More of the top 50 magazines by circulation have a Twitter account than a Facebook presence (only these six don’t have a Twitter account that I could find: US News & World Report, FamilyFun, Woman’s Day, Remedy, Field & Stream and Endless Vacation).

To benchmark the Twitter engagement, I looked at Followers (although I tempered it by docking brands with huge Following rates, especially those with those on a 1:1 ratio) and the relative number of Tweets in a 7 day period. Again, these are admittedly poor tools in looking at engagement as ideally you’d look at click through rates (see some benchmarking I did for Zappos Tweets) or responses, but neither of these are easily identified or public. Much like Facebook, you’d want to measure and hone your content strategy to improve engagement, but for this we’re looking really at reach (how many followers you broadcast to) instead of Engagement.
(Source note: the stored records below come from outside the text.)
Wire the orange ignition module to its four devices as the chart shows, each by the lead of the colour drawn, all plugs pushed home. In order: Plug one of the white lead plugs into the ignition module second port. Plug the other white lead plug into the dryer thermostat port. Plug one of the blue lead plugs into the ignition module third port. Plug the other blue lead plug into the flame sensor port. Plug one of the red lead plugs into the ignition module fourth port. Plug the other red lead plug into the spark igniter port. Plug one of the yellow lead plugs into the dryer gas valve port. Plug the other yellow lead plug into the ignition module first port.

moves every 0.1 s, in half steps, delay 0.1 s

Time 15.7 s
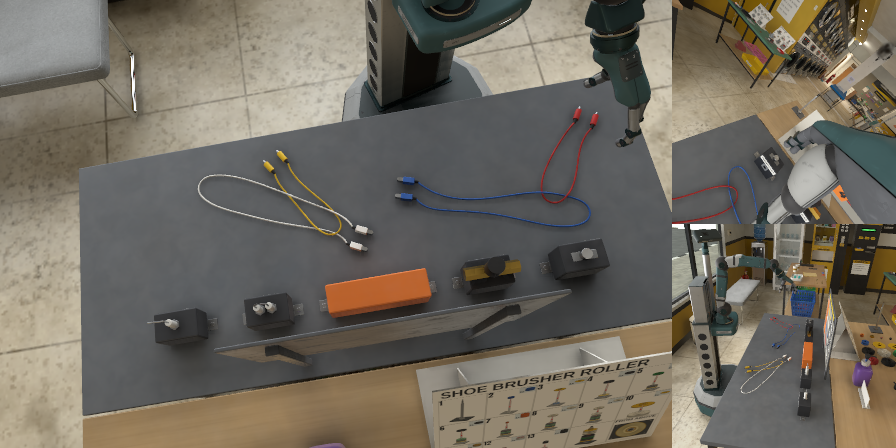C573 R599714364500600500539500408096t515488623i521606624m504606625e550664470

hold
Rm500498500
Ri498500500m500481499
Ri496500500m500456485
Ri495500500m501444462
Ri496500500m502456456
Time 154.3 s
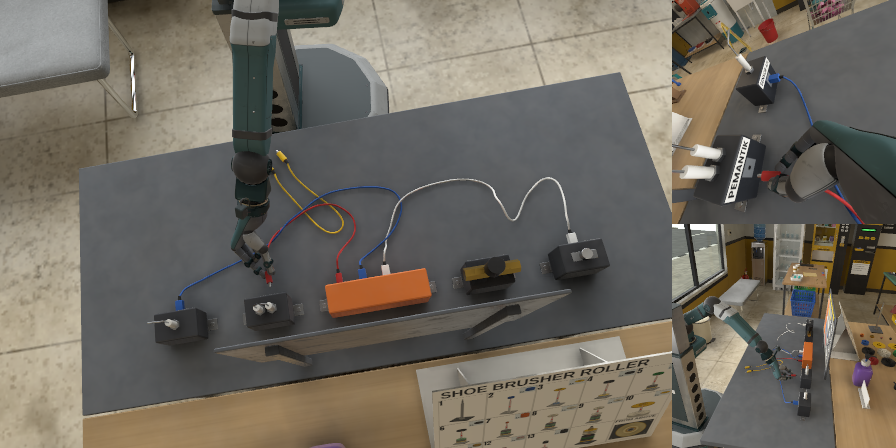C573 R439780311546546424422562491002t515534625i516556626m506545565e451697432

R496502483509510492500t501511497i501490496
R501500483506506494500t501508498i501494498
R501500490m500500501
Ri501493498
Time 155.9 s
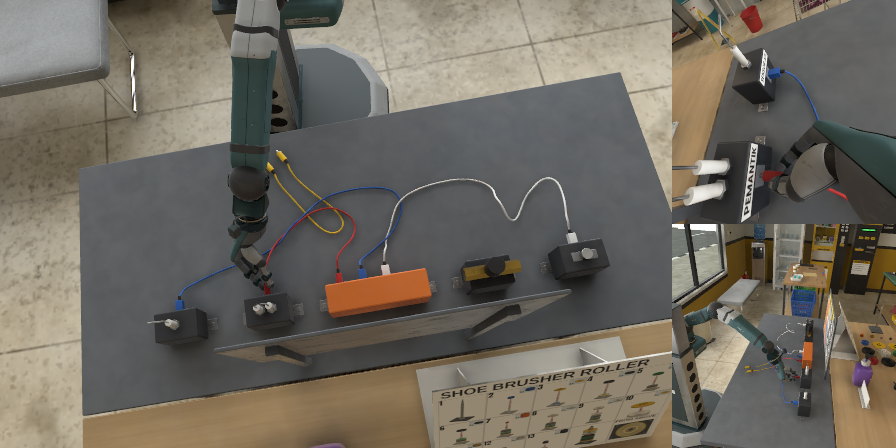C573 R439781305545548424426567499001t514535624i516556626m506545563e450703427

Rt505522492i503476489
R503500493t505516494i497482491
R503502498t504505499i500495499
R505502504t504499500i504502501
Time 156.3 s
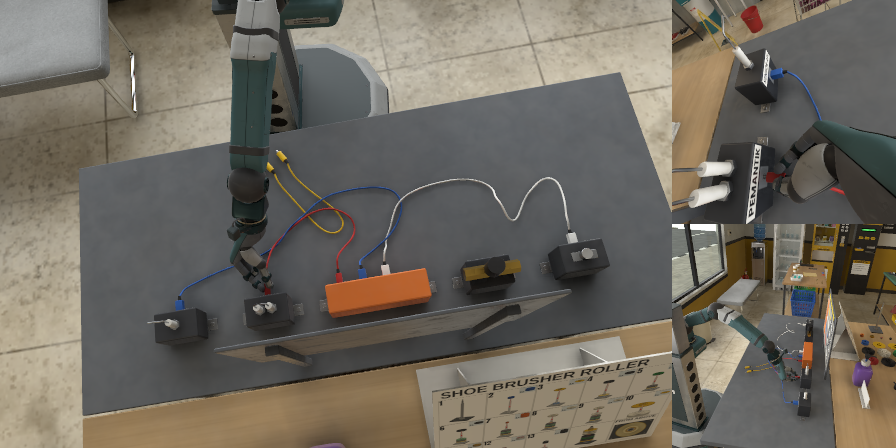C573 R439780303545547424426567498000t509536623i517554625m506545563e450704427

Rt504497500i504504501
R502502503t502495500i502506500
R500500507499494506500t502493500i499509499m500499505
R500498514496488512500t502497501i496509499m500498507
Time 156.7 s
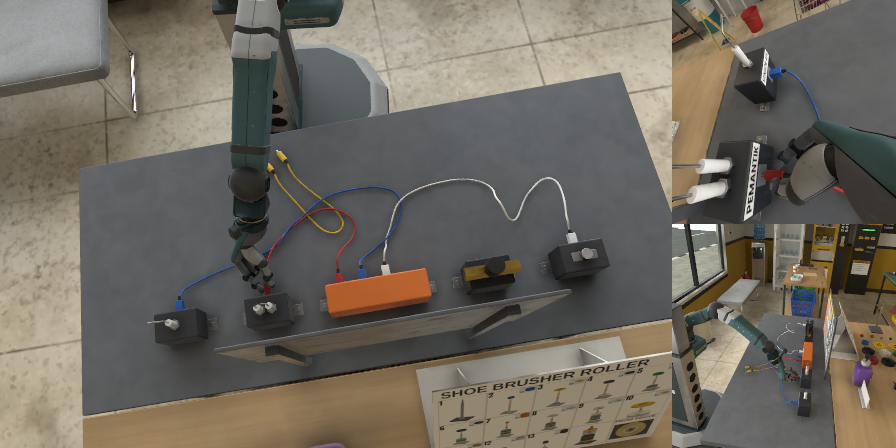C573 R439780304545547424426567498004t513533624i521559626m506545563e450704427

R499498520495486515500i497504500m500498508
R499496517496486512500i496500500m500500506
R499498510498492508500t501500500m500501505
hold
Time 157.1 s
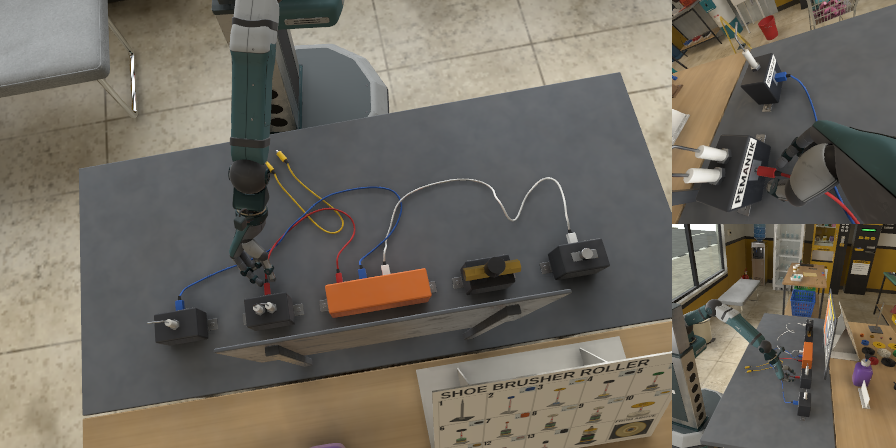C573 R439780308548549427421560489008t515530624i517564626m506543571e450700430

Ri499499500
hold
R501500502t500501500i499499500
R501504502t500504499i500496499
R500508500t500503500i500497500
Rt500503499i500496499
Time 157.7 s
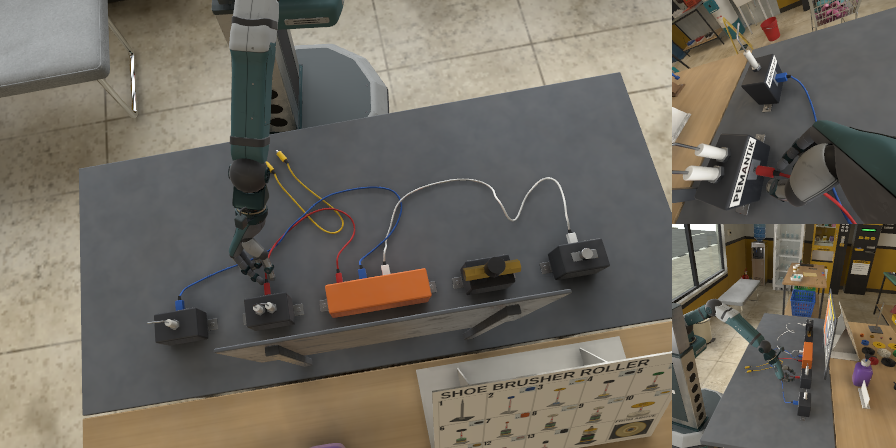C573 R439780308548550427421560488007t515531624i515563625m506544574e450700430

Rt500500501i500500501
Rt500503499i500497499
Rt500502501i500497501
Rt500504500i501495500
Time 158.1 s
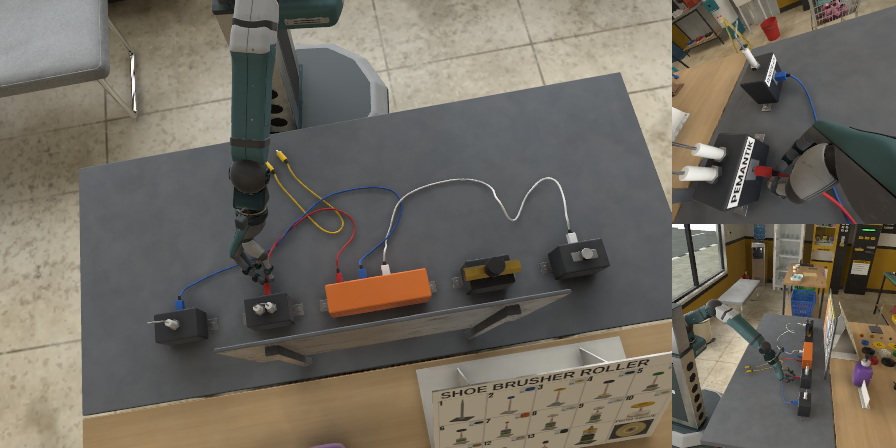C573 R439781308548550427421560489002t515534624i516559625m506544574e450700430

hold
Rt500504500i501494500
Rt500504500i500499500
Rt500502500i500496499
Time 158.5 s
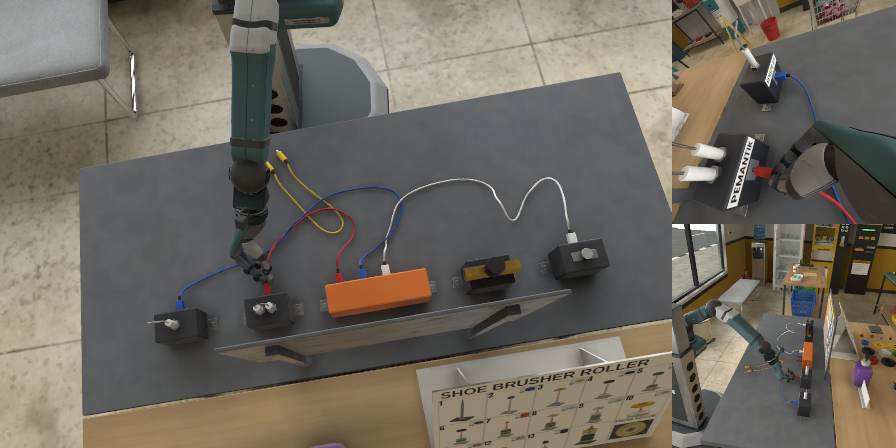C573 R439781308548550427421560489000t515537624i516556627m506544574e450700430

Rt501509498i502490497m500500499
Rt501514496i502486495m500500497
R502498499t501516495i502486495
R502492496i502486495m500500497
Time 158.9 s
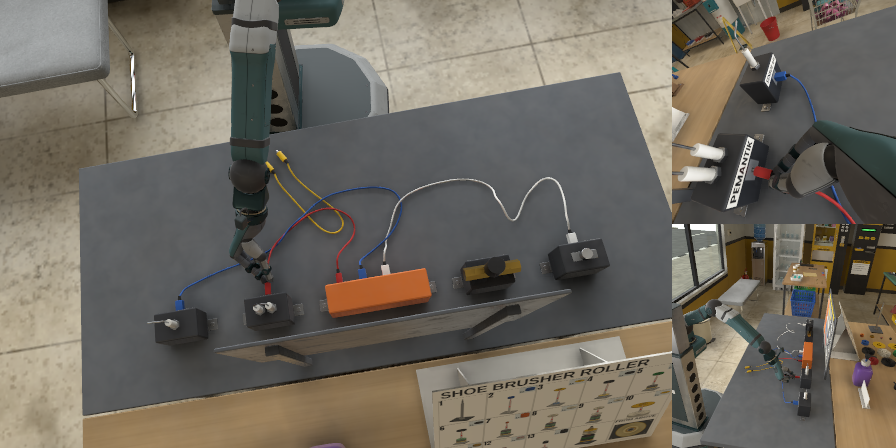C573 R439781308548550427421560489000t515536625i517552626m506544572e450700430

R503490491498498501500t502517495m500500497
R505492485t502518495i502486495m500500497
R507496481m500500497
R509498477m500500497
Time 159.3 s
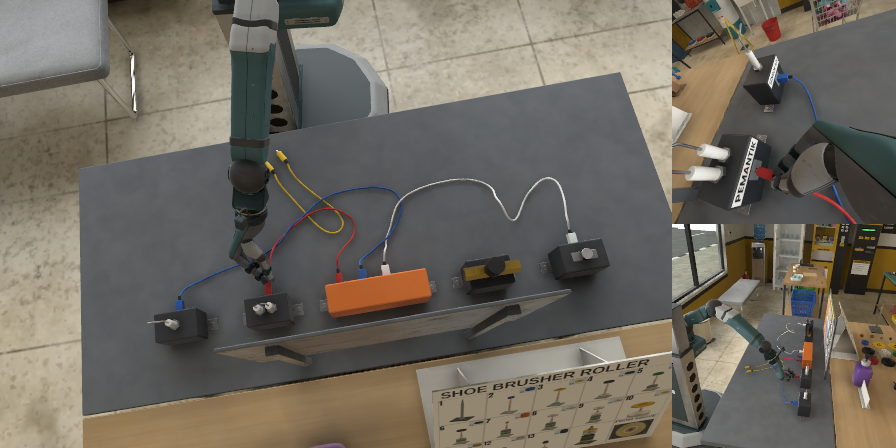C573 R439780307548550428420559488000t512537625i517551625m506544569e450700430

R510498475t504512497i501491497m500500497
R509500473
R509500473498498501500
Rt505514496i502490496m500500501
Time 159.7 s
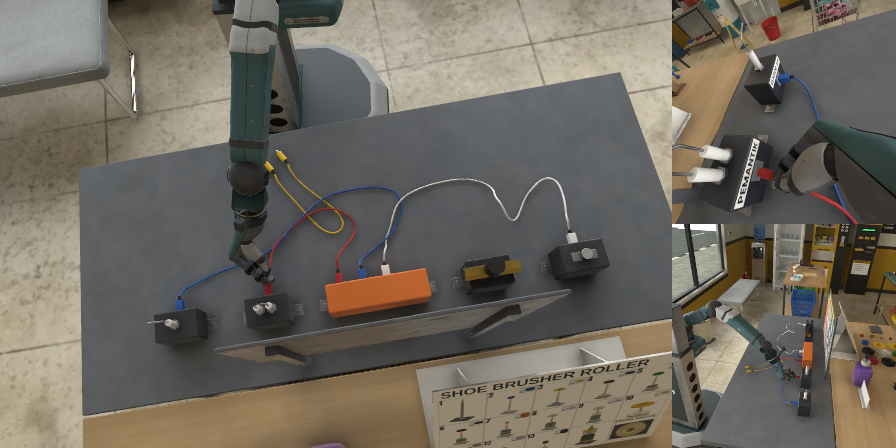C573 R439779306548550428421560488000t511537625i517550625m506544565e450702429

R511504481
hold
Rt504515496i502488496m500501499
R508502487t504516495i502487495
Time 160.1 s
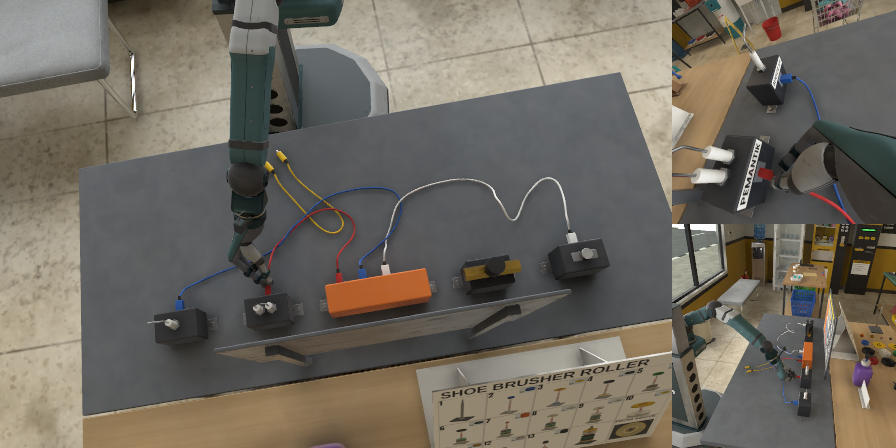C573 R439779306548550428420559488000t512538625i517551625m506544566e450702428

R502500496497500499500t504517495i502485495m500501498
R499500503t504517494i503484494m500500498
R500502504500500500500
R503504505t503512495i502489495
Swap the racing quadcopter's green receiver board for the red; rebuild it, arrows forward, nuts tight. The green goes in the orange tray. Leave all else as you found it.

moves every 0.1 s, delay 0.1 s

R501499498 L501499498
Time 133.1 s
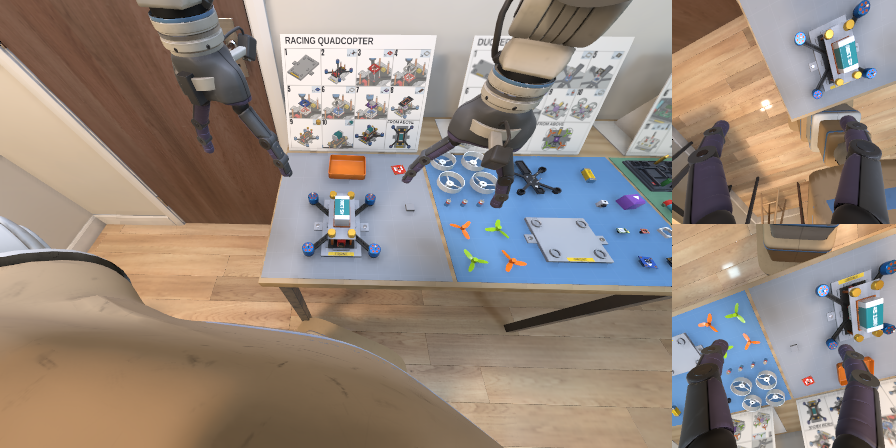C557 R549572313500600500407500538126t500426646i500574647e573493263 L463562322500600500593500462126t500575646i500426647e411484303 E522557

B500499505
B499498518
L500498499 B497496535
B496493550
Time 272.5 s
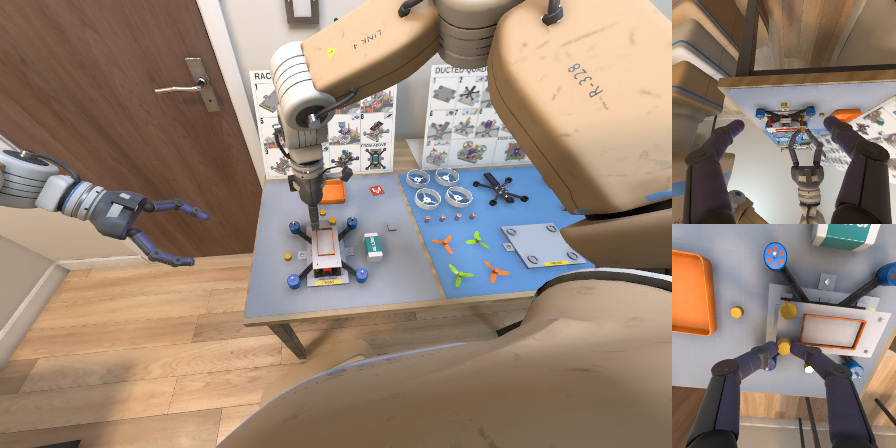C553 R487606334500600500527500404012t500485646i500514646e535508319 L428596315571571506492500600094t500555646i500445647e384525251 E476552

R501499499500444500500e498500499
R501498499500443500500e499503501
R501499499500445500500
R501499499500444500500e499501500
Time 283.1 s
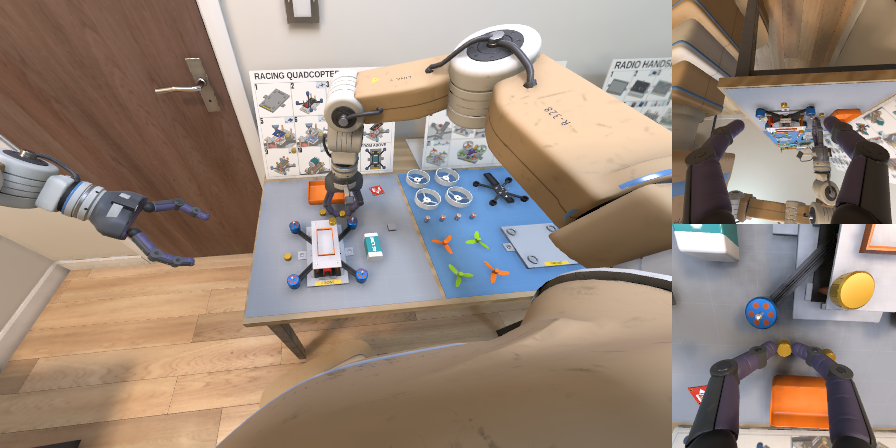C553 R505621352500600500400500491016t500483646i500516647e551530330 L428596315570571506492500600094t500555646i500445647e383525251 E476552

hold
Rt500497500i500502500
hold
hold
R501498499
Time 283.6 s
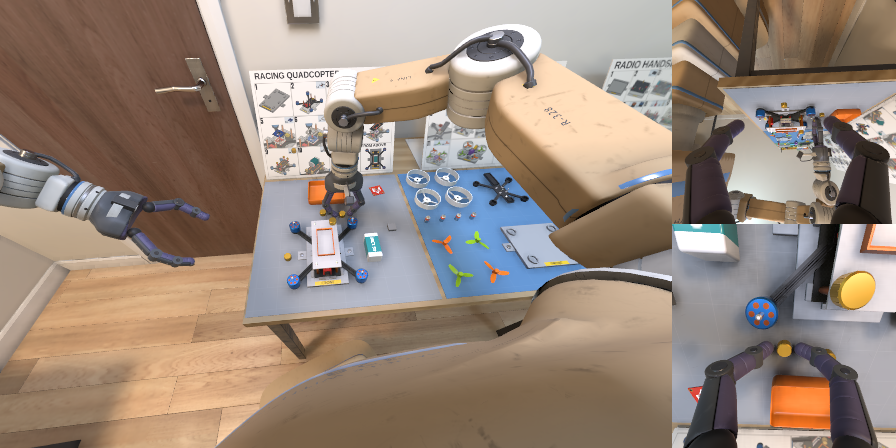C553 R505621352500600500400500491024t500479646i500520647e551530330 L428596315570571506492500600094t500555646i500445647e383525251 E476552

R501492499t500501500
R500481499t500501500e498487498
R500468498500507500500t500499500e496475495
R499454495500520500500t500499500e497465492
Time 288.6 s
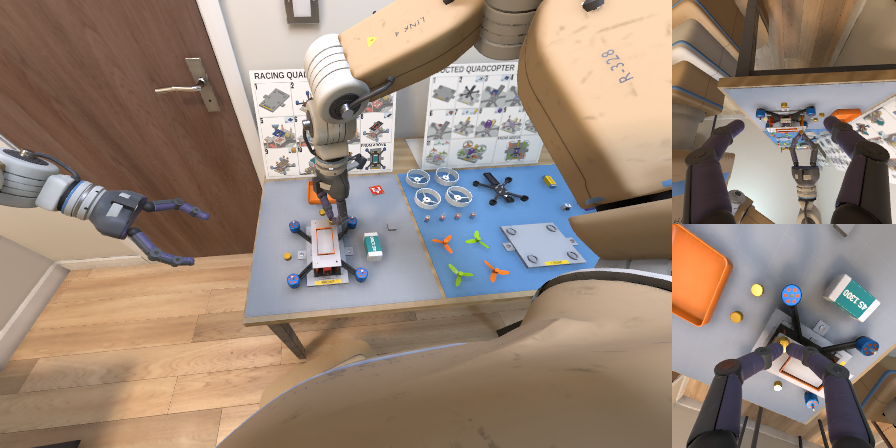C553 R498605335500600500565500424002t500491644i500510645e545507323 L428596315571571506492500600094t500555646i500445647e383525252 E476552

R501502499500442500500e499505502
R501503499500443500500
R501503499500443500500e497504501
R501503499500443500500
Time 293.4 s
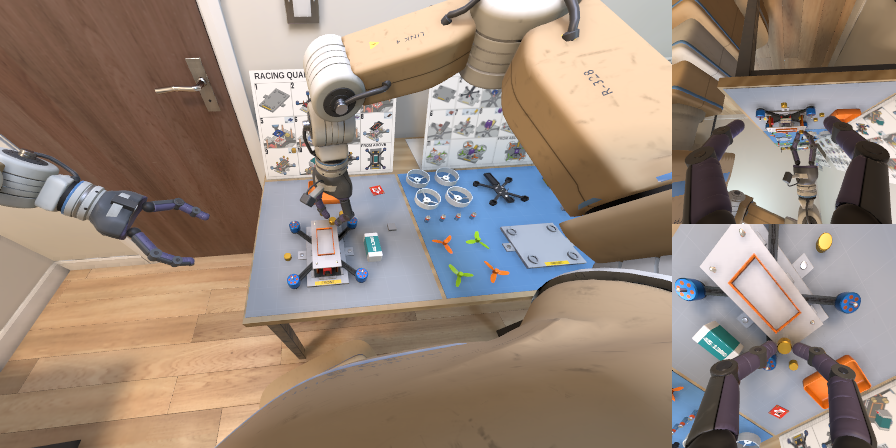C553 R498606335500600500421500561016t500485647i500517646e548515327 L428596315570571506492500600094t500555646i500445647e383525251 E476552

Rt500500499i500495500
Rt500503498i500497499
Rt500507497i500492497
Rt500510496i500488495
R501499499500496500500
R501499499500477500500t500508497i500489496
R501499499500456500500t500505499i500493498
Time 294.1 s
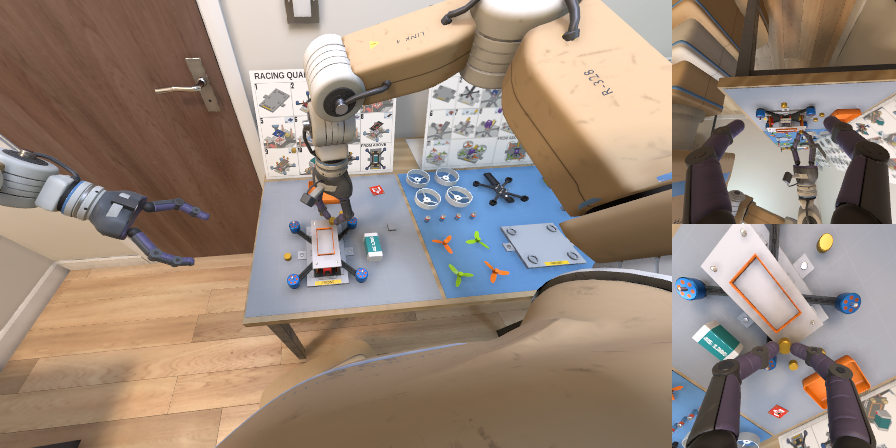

At the time of this study, Time Magazine had over 1.12 million followers, Martha Stewart was next with 1.10 million. Only four other magazines have over 100,000 Twitter followers: People (966,000), InStyle (732,000), Entertainment Weekly (632,000) and Newsweek (435,000). The median number of followers for the Top 50 that had a Twitter account was 8,862 followers.

With regard to Tweet frequency, the average was about 7 tweets per day, the median was just under 5. The most prolific Tweeter was Money with 35 a day covering every blip in the financial markets. Glamour was next, with their five editors across different subjects tweeting nearly 25 times a day. And in third was Sports Illustrated, with just over 20 tweets a day.

A Start, But More to Do

I think the Going Digital, Getting Social Scorecard™ is a very rudimentary start at getting some benchmarks for marketers to compare themselves versus the competition in different industries, but there are a lot of issues that marketers and social media platforms need to address:

  • Better engagement benchmarks: As I mentioned in their respective sections above, publicly available information that helps you measure engagement from both Twitter and MySpace is hard to get. While Fan Page owners have access to aggregated engagement stats, breaking down individual posts by type classification, time and responses is an extremely manual process. For companies to really turn to these tools, social media companies need to build better ROI and analysis tools (Facebook and Omniture has started some of this, but I’m not certain if engagement factors – Likes and Comments – are aggregated).
  • The social media numbers here are incredibly small: Each of these publications have over 1.4 million paid subscribers, yet we are talking about an average 4,100 Facebook Fans and 8,800 Twitter followers. For success and scale in social media, it really is about having a brand niche and developing a content strategy that engages that audience (see my Between the Tweets analysis of Whole Foods). Magazine, which are essentially very niche content strategies, are uniquely positioned to leverage that niche socially, but…
  • Ultimately it’s your strategy, your success metrics: At the end of the day, the number of followers or fans your brand has doesn’t really make a difference. The focus has to be on defining your strategy in using these tools, defining metrics for success, and continually optimizing the channel.